Josephus reports exorcisms performed by administering poisonous root (BA'ARAS) extracts and others by making sacrifices.
The Christian scholar Origen credits Jews with a special talent for exorcising demons (Against Celsus, book 4).
The first allusion to exorcism appears in the Bible, in the youth narratives of David (l Samuel). But while the biblical David seemed to be able to effect a temporary expulsion of Saul’s evil spirit using music, the book of Tobit contains the first explicit description of an (informal) exorcism. Josephus recounts incidents of possession and exorcism in his Antiquities of the Jews (2, 5, 8, 45-48). In his description, exorcism involved burning herbs and immersing the possessed person in water. The New Testament also reports Jesus to have performed numerous exorcisms of demonic spirits in first-century Palestine (Matthew 12; Mark 5, 6, 13; Luke 8).
Although true Christian exorcisms are without a doubt more powerful than those of other religions and there can be only three possibilities as I see it:
- Some are successful and thus God has a hand in it somewhere.
- Non believers are being fooled! Demons may not be able to drive out other demons, but that doesn't mean that *they can't pretend to do so. The Devil is a liar.
- None are successful, which seems to be doubtful.

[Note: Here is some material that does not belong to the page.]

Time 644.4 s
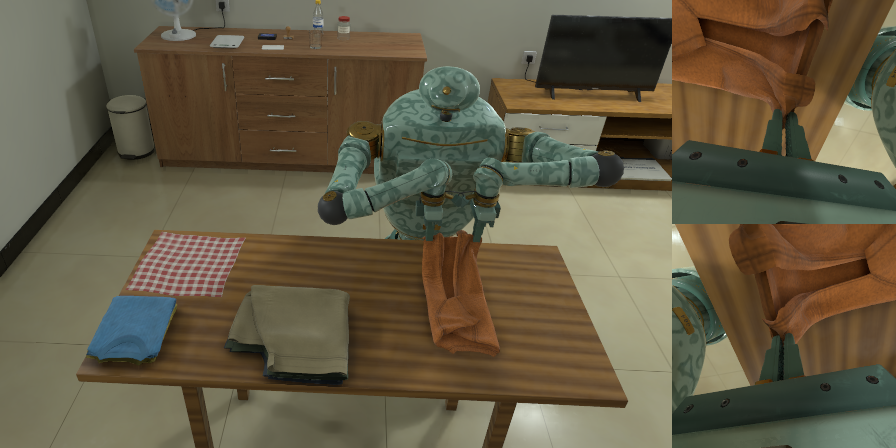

In the book Remembrances of a Journey in Tartary, Tibet, and China (1844-1846), Fr. Évariste Régis Huc, C.M. recounts witnessing several Buddhist exorcisms. Fr. Huc witnessed these exorcisms as a bystander and pointed out the only reason he could think of as to why these exorcisms were successful was because of the good will of some of the holier lamas. As the old phrase goes: God helps those who help themselves.
The book is fascinating and I would recommend it for it’s great missionary value.

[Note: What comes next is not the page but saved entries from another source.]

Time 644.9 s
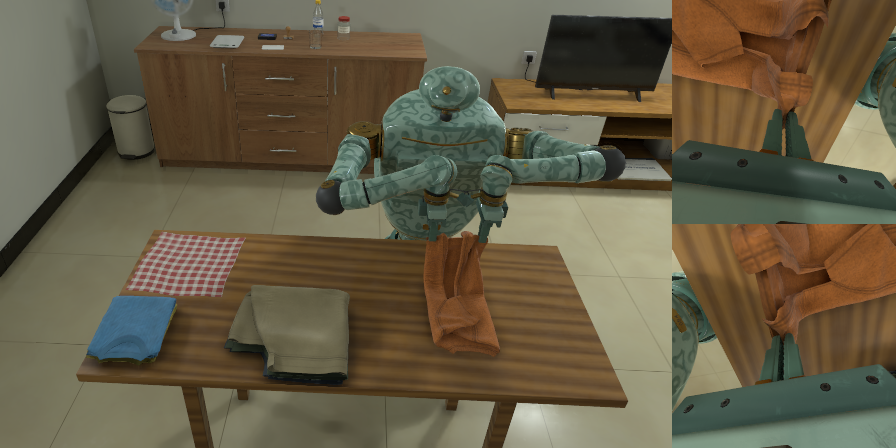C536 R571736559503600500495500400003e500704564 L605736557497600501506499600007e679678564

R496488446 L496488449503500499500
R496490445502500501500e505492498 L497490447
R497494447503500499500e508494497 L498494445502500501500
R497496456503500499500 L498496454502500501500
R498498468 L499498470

Huc's works are written in a lucid, spicy, picturesque style, securing for them an unusual degree of popularity. However, his esteem for Tibetan manners and religion was not welcomed by his Church: "The late Abbé Huc pointed out the similarities between the Buddhist and Roman Catholic ceremonials with such a naïveté, that, to his surprise, he found his delightful 'Travels in Thibet' placed on the 'Index'." - Évariste Régis Huc
Christianity may have better exorcists, but Christianity does not have a monopoly on it! God can work in mysterious ways.